As with many indie video game projects, development cost was a significant issue. After an initial experiment spending several hundred dollars to purchase stock spaceship models, Harris eventually solicited quotes from 3 different artists and selected the most expensive one. The user interface was constructed by Chris Hildenbrand, a UI expert, leaving Harris to do his own special effect and user module graphics.

To maximize performance and minimize texture swapping, the graphics engine was an entirely new DirectX 9 engine that was custom-developed for the game. It includes a variety of special case code to deal with the requirements of rendering ship and weapon graphics during battles.

==Reception==

The Eurogamer review noted that initially the choices faced by a player can be bewildering. Although there are tutorials, gameplay was far from intuitive. Eurogamer also thought the graphics were beautiful and that after a while the element of surprise tactics was missing.
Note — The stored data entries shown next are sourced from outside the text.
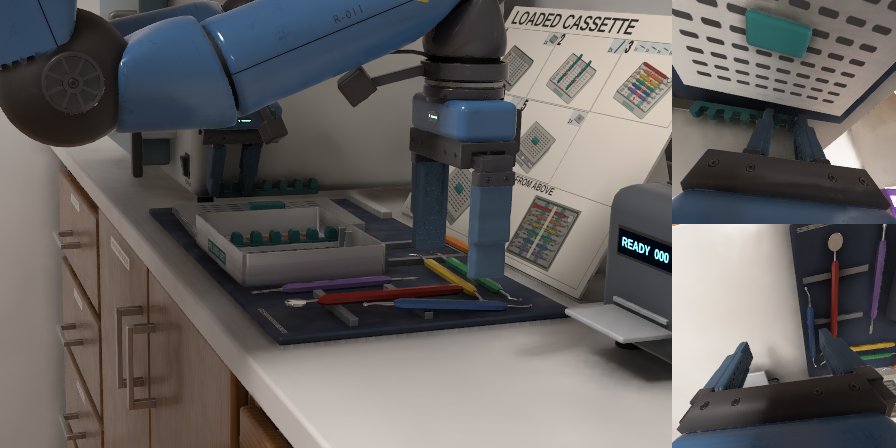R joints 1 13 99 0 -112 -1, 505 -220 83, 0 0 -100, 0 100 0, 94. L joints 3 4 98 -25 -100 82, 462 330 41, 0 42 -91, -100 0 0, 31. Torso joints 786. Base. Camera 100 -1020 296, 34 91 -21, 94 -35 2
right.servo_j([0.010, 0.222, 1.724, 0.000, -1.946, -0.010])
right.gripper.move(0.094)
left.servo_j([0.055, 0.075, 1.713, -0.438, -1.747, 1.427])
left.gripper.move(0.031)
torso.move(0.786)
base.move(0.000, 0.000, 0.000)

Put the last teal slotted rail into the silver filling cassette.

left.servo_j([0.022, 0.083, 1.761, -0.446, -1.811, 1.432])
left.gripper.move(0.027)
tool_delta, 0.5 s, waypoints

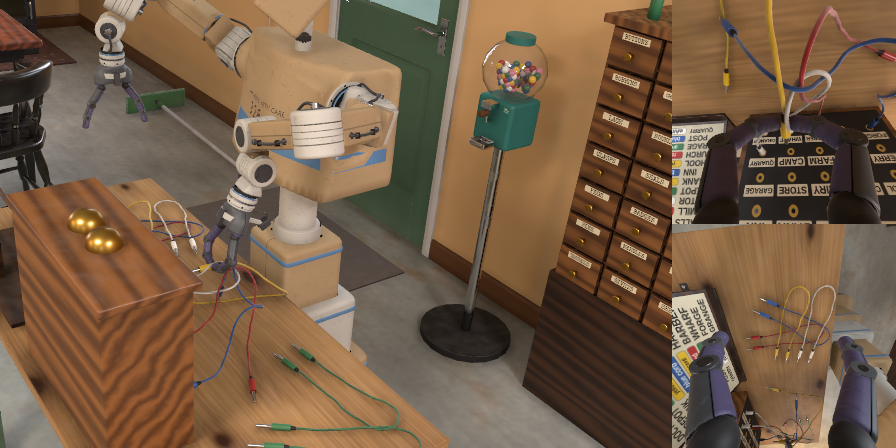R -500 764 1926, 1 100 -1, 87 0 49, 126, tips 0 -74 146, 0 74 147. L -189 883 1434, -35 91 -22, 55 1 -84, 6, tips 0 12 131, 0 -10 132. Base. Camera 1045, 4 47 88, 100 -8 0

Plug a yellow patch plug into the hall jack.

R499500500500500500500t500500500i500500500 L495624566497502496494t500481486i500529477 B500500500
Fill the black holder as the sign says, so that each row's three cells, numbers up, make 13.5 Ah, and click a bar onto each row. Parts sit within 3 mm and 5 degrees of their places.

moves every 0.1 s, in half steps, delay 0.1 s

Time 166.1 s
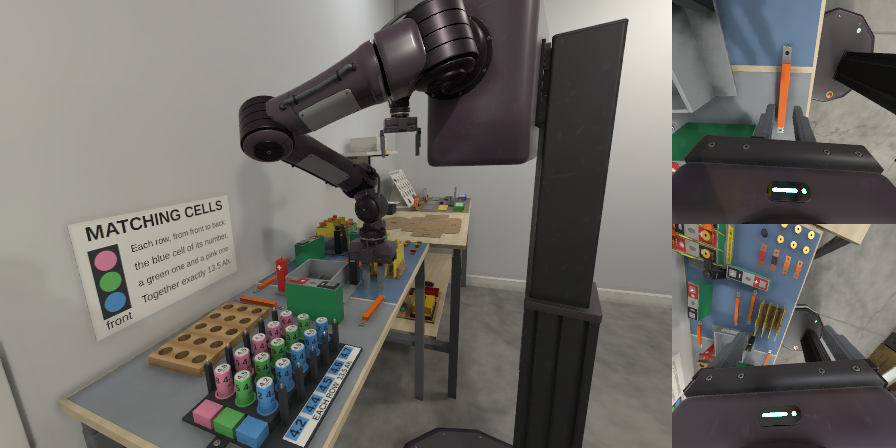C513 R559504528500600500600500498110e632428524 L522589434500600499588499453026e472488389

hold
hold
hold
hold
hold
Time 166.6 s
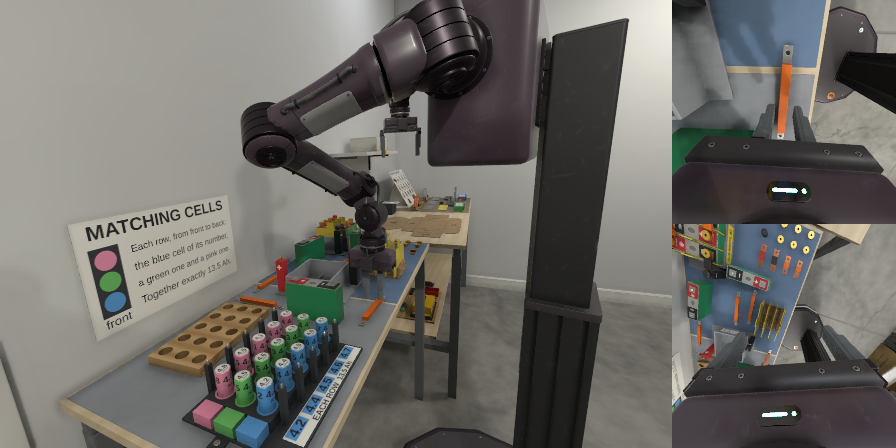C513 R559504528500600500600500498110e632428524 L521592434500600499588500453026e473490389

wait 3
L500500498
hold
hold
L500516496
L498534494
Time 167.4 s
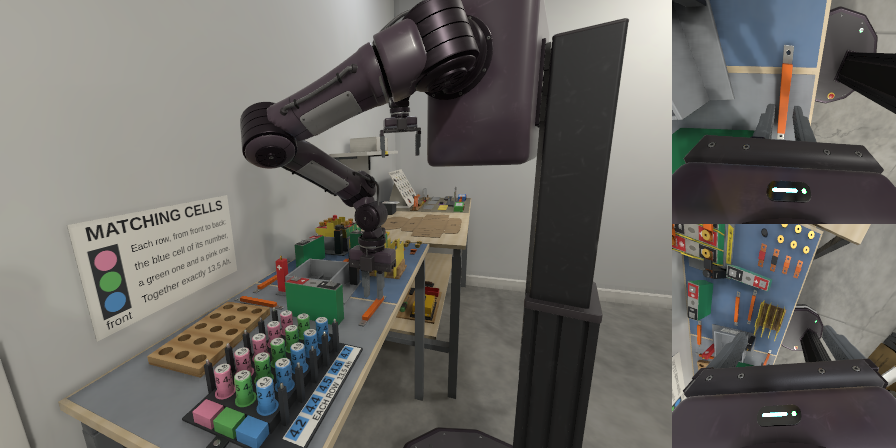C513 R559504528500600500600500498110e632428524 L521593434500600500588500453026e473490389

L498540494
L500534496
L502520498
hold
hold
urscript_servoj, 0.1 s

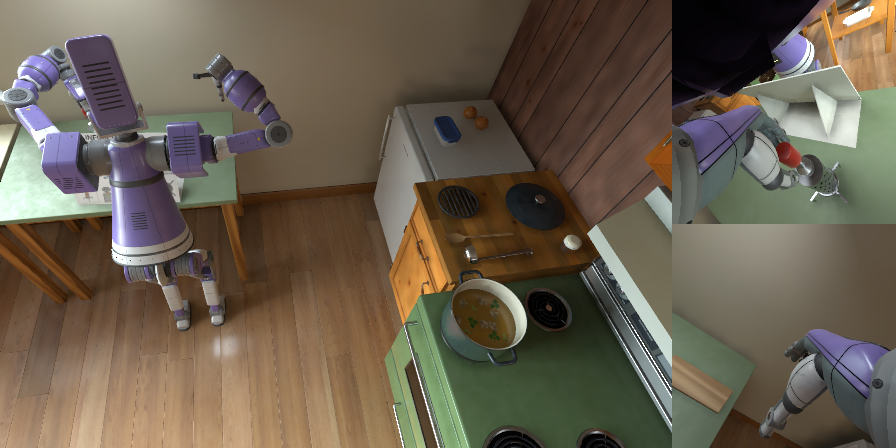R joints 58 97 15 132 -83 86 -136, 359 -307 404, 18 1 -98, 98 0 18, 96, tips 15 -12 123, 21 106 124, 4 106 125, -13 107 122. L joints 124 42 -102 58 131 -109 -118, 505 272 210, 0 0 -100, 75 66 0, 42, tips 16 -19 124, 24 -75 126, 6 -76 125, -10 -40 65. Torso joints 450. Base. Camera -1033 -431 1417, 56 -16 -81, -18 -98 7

A GamesRadar review described it as a fleet-management game and felt it was suited for players that liked to tinker. The reviewer felt that the shipbuilding part of the game needed more clarification and that the battles can leave a player confused as to what worked and what didn't.

GamesTunnel described the graphics as spectacular and enjoyed the ability to zoom in on the action as well as the music. A DIYGamer reviewer thought the fight sounds could become annoying and that while the battle graphics were very good, the menus were unpolished. A Destructoid review appreciated the "precisely detailed ships" as well as the humour. The reviewer also drew attention to a lack of balance in single-player missions when only deploying masses of the large cruiser ships. A review at Jay Is Games described the game as "an excellent, deep, seriously fun space battle game" which was an "extremely tactical experience".

Aggregate score
| Aggregator | Score |
|---|---|
| Metacritic | 72 |

Review scores
| Publication | Score |
|---|---|
| Destructoid | 8/10 |
| Eurogamer | 70 |
| GamesRadar+ | 7/10 |
| Jay Is Games | 4.8/5 |
| bit-tech.net | 8/10 |

==Legacy==

In 2024, designer Cliff Harris acknowledged Gratuitous Space Battles as the first example of the auto battler genre, preceding its development in the late 2010s.

In 2025, Harris announced a spiritual successor titled Ridiculous Space Battles, which had been in development since late 2023 and is planned to release in 2025.